Students requesting accommodations for AD/HD should submit a current diagnostic report containing the following information:
- Documented developmental history indicating relevant symptoms and problem behaviors across multiple settings. Possible data sources include past evaluations, school records, or teacher and parent reports.
- Documentation of current symptoms that meet diagnostic criteria. Data sources should include clinical interviews, IQ tests (with special reference to any working memory and processing speed index scores), Conners' CPT II or other continuous performance tests, and tests of memory, attention, processing, and fluency from batteries such as the Woodcock-Johnson III Tests of Cognitive Abilities and of Achievement.
- The DSM-IV diagnostic criteria that were identified as present in this case and the diagnostic procedures/assessments/scales used to identify these criteria. Please describe the settings in which these symptoms have been most evident.
- Documentation of current adult behavior on rating scales of AD/HD symptoms that have appropriate norms and if possible, documentation of past childhood behavior on rating scales of AD/HD symptoms. Possible data sources include norm-based behavior rating scales.

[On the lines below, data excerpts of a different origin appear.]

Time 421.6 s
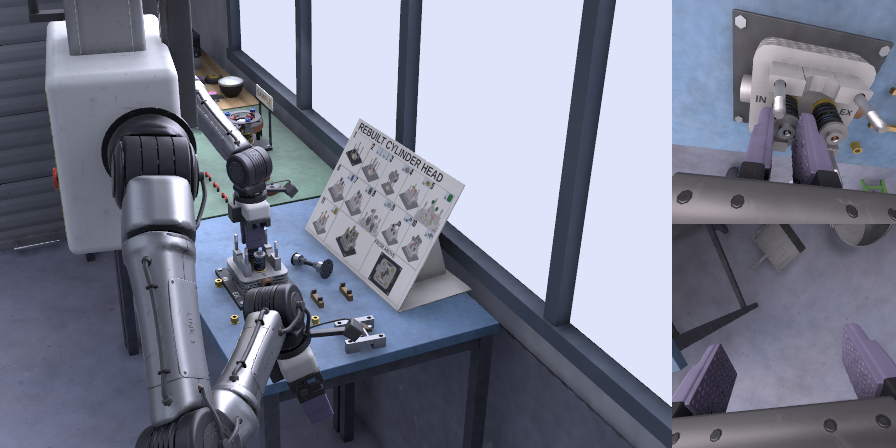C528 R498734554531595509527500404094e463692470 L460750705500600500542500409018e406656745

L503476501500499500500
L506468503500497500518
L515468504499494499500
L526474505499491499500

- Corroboration of current AD/HD symptoms across multiple settings by one or more independent observers with knowledge of the student’s functioning. Possible data source include parent, spouse, teacher, supervisor, co-worker, relative, and/or clinician.
- Discuss how the possibility of other psychiatric or medical disorders which may cause problems with inattention are considered, evaluated, and documented in the differential diagnosis process. Please also discuss any dual diagnoses and alternative or coexisting conditions.
- Current medication(s) including dosage, effectiveness and side effects; along with current compliance with medication plan.
- Clear evidence and documentation of interference with developmentally appropriate academic, social, or vocational functioning.
- Please identify the specific academic abilities or functions that are compromised by the disorder. Indicate severity of these limitations.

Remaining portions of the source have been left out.